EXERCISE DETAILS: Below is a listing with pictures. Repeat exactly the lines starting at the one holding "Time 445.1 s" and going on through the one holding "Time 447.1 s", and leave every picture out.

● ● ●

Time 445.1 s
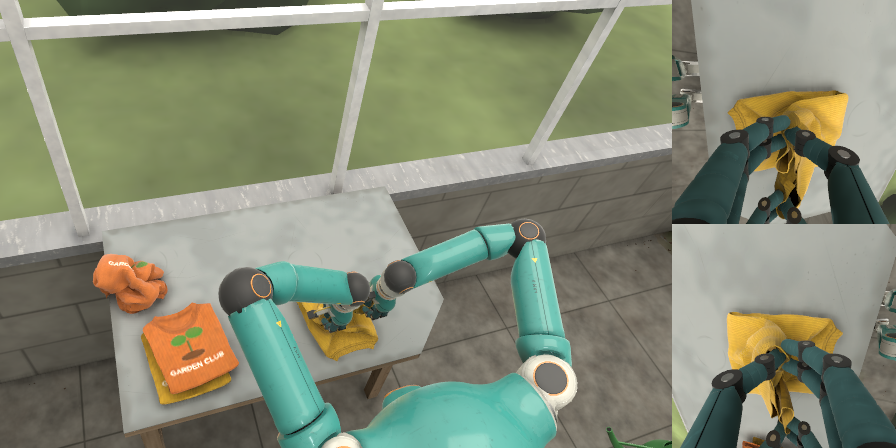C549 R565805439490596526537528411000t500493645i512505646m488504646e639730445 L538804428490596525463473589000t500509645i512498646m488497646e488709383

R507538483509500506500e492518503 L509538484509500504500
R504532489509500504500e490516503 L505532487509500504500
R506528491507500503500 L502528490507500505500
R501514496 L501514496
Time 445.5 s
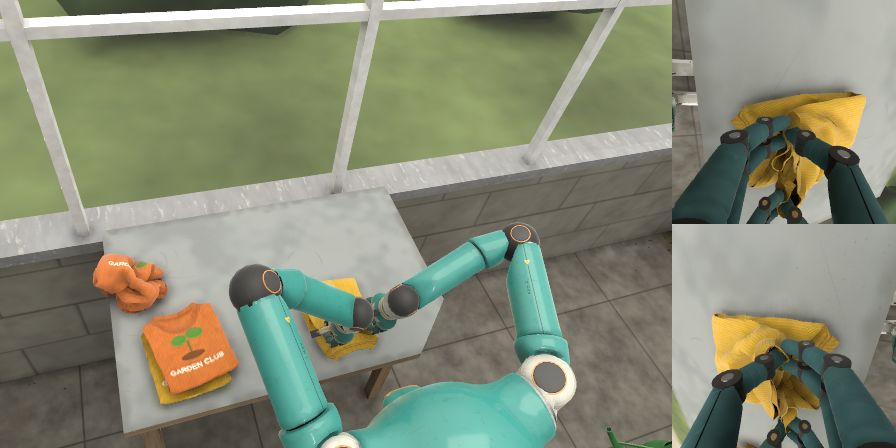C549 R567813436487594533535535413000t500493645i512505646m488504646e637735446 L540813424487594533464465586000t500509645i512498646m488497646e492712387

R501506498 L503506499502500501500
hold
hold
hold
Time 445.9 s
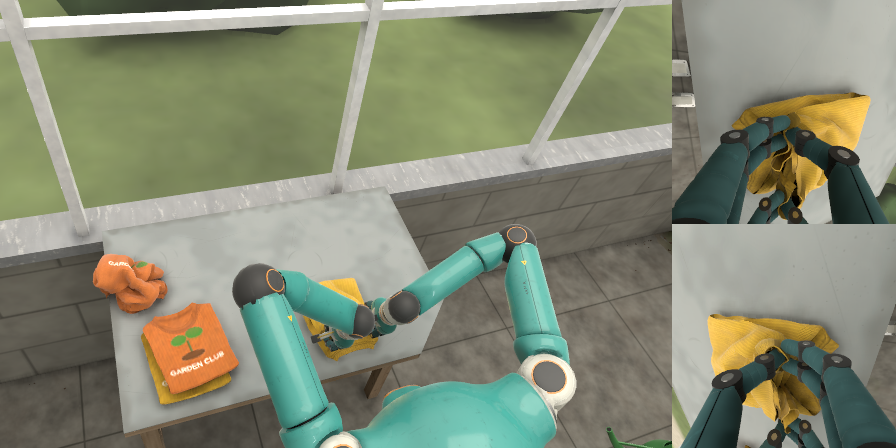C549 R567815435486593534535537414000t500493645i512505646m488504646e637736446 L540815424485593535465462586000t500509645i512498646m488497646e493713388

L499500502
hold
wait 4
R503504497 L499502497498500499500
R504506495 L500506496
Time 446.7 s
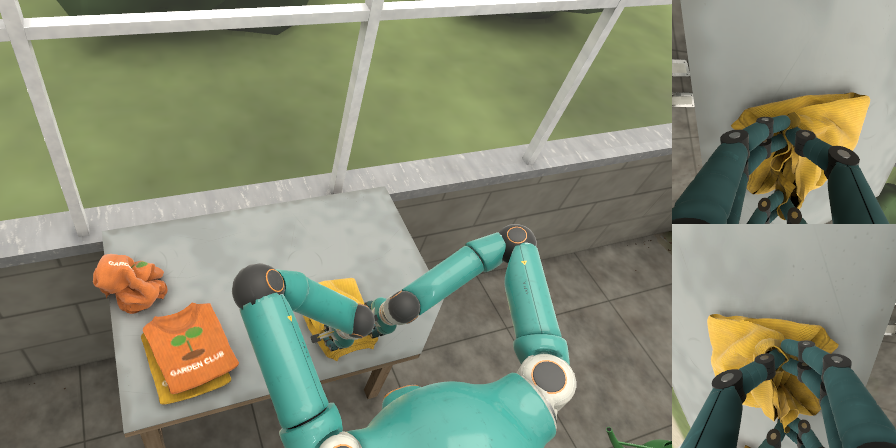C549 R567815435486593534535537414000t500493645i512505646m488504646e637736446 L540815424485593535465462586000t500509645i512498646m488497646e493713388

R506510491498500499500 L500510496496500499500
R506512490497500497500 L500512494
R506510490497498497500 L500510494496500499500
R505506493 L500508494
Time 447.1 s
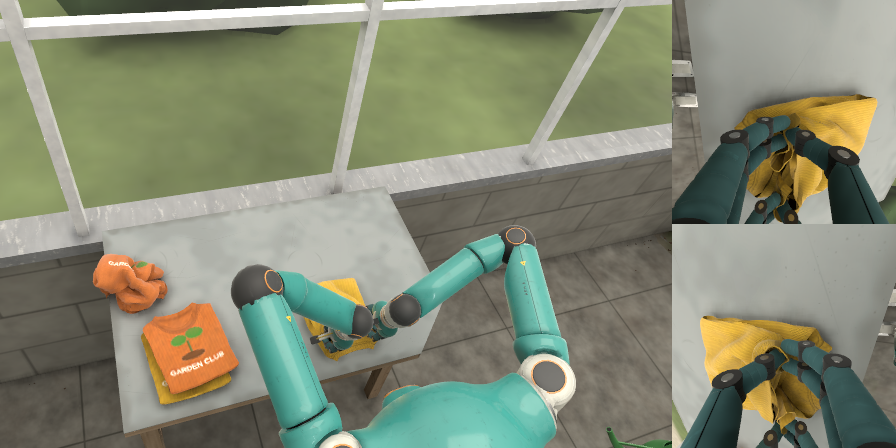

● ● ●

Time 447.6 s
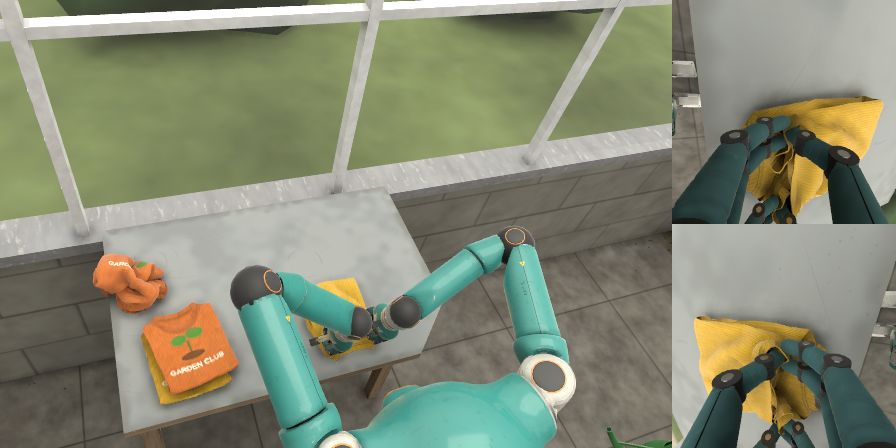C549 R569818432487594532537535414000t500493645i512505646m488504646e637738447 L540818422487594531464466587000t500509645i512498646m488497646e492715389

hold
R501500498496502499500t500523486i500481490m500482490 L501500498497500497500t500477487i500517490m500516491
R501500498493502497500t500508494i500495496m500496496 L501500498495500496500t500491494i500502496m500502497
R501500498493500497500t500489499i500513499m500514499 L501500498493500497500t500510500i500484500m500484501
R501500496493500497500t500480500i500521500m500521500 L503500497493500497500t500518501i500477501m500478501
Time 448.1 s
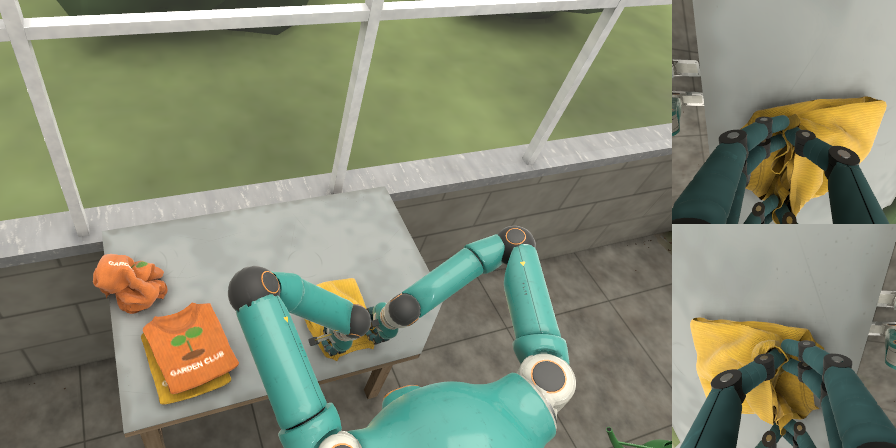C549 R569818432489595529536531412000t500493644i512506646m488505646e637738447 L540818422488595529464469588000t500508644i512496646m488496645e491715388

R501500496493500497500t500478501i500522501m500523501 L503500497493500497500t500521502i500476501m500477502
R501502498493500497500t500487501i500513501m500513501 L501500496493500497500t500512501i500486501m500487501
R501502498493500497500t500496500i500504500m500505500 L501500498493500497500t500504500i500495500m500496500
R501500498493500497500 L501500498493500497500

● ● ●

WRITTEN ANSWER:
Time 445.1 s
C549 R565805439490596526537528411000t500493645i512505646m488504646e639730445 L538804428490596525463473589000t500509645i512498646m488497646e488709383

R507538483509500506500e492518503 L509538484509500504500
R504532489509500504500e490516503 L505532487509500504500
R506528491507500503500 L502528490507500505500
R501514496 L501514496
Time 445.5 s
C549 R567813436487594533535535413000t500493645i512505646m488504646e637735446 L540813424487594533464465586000t500509645i512498646m488497646e492712387

R501506498 L503506499502500501500
hold
hold
hold
Time 445.9 s
C549 R567815435486593534535537414000t500493645i512505646m488504646e637736446 L540815424485593535465462586000t500509645i512498646m488497646e493713388

L499500502
hold
wait 4
R503504497 L499502497498500499500
R504506495 L500506496
Time 446.7 s
C549 R567815435486593534535537414000t500493645i512505646m488504646e637736446 L540815424485593535465462586000t500509645i512498646m488497646e493713388

R506510491498500499500 L500510496496500499500
R506512490497500497500 L500512494
R506510490497498497500 L500510494496500499500
R505506493 L500508494
Time 447.1 s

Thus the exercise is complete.